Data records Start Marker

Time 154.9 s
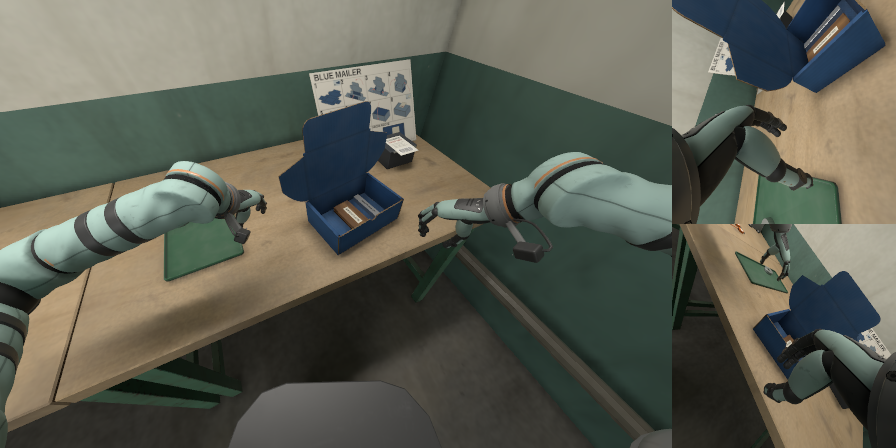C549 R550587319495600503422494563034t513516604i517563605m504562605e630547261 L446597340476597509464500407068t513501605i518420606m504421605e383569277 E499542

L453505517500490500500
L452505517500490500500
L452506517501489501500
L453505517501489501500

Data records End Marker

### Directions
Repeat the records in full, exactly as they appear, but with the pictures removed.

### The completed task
Time 154.9 s
C549 R550587319495600503422494563034t513516604i517563605m504562605e630547261 L446597340476597509464500407068t513501605i518420606m504421605e383569277 E499542

L453505517500490500500
L452505517500490500500
L452506517501489501500
L453505517501489501500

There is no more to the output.